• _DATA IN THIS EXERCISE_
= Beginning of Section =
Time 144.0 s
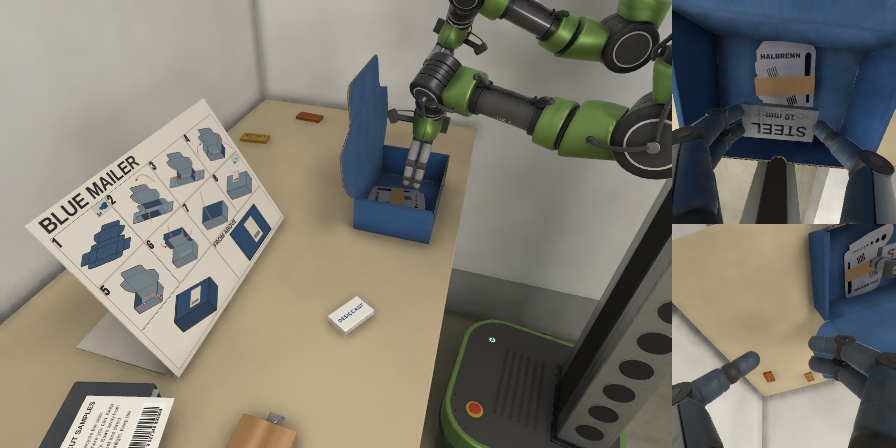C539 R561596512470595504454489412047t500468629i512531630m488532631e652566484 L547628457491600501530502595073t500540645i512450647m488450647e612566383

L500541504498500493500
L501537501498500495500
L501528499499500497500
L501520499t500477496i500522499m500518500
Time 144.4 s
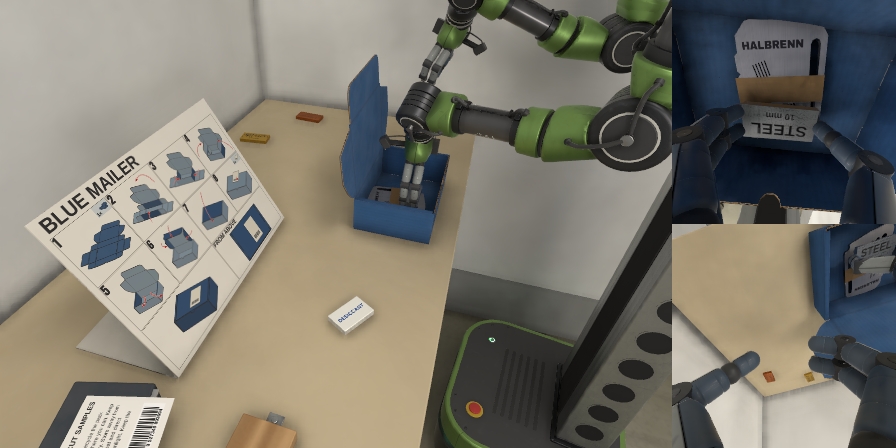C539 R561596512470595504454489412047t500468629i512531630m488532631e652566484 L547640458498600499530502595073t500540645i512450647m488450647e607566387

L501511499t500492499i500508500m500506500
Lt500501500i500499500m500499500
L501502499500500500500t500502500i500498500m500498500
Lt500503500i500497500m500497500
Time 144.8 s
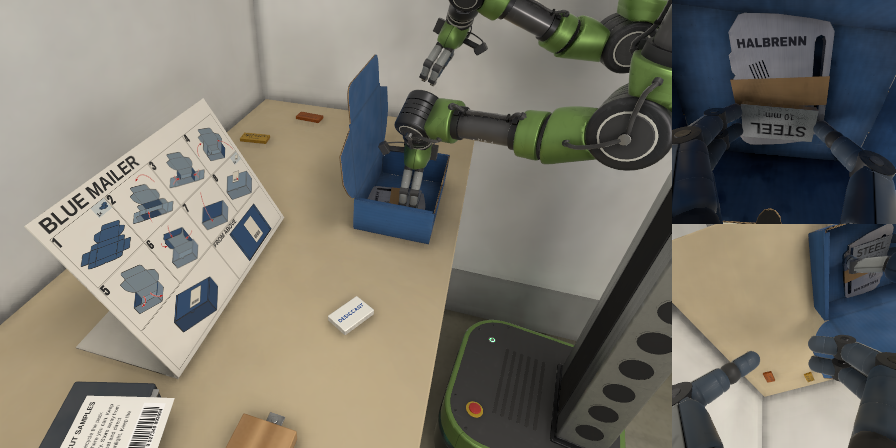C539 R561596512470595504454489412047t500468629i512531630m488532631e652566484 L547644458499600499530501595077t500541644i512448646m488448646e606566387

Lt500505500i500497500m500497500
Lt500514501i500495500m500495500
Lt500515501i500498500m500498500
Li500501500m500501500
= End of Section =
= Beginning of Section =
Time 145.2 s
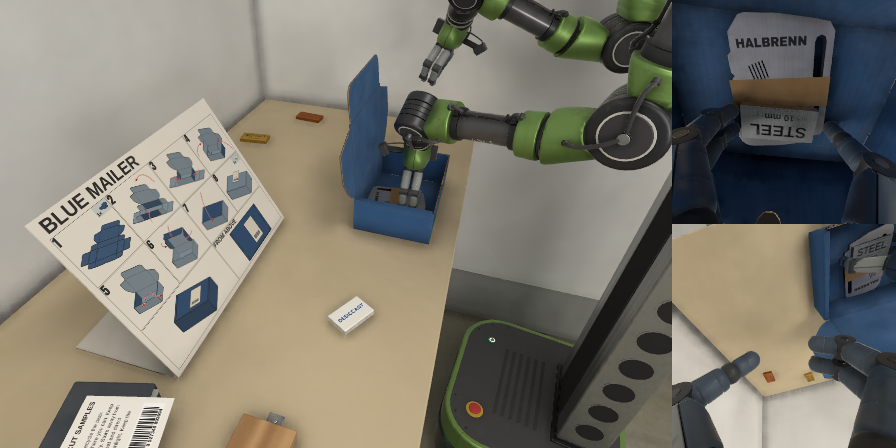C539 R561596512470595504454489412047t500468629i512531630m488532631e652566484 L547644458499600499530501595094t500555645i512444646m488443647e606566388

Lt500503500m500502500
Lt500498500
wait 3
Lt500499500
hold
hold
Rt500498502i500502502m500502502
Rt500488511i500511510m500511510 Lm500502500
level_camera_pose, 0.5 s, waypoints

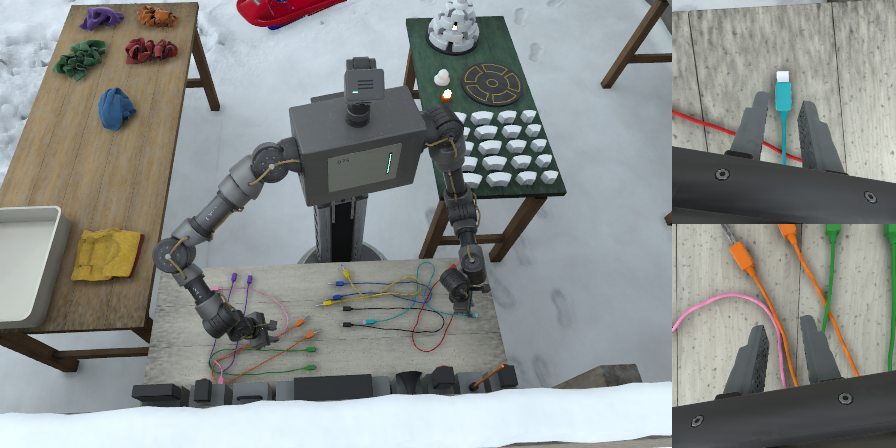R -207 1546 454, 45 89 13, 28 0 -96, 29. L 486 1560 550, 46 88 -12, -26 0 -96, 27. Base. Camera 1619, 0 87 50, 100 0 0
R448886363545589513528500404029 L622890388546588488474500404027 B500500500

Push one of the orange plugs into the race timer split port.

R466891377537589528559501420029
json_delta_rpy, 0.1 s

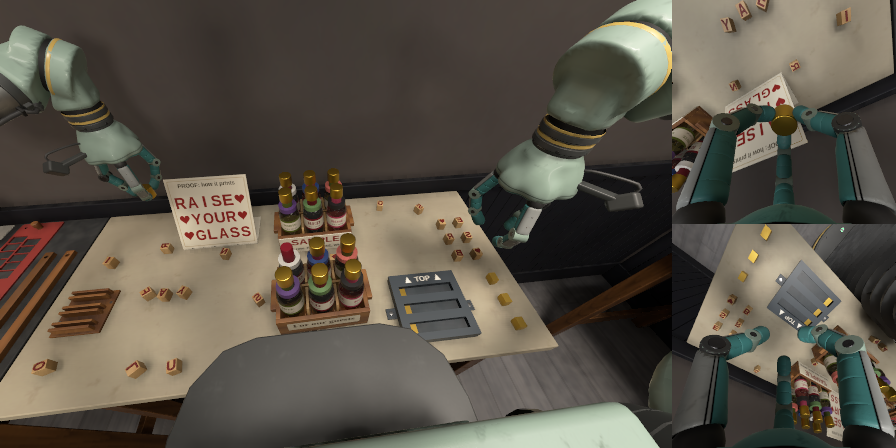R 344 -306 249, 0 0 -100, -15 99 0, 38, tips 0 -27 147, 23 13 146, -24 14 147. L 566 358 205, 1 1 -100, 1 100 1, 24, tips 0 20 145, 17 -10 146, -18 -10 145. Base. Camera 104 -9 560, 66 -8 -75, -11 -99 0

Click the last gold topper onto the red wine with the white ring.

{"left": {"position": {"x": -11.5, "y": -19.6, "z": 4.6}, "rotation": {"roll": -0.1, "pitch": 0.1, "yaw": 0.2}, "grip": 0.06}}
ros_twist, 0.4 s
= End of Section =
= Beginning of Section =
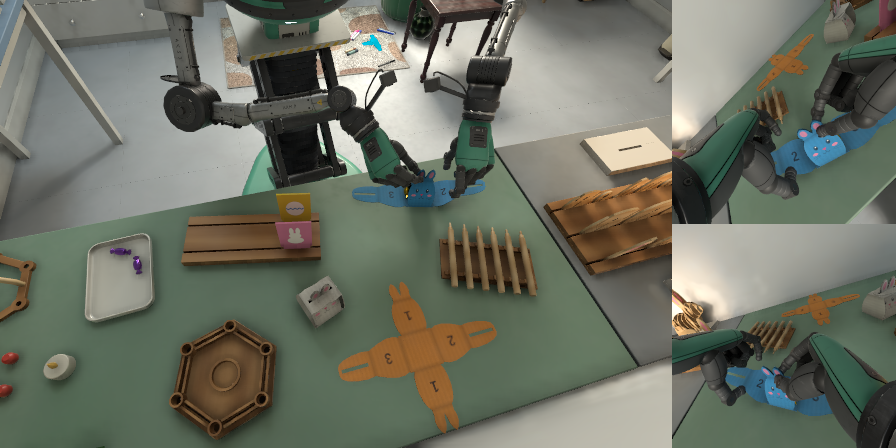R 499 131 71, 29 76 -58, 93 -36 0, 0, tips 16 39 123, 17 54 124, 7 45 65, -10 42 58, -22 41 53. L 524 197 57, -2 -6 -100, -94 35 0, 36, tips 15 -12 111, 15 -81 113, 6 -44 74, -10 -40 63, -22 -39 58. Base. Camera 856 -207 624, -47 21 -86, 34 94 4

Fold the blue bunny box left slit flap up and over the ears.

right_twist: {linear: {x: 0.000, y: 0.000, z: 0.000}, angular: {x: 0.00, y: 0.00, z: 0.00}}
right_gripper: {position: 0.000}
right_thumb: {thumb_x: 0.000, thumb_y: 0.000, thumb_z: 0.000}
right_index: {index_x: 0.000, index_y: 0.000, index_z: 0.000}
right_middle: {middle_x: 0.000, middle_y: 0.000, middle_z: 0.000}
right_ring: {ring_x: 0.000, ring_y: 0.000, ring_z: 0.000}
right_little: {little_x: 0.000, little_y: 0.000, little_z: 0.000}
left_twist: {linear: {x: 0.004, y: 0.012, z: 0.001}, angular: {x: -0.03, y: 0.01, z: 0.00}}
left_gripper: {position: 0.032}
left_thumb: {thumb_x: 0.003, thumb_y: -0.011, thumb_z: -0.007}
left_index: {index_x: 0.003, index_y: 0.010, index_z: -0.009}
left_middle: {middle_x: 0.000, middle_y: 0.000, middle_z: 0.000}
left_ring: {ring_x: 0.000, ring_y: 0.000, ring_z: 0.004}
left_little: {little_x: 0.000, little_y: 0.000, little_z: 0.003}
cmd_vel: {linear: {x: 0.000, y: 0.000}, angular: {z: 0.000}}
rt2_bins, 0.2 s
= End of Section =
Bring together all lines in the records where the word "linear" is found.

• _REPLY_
right_twist: {linear: {x: 0.000, y: 0.000, z: 0.000}, angular: {x: 0.00, y: 0.00, z: 0.00}}
left_twist: {linear: {x: 0.004, y: 0.012, z: 0.001}, angular: {x: -0.03, y: 0.01, z: 0.00}}
cmd_vel: {linear: {x: 0.000, y: 0.000}, angular: {z: 0.000}}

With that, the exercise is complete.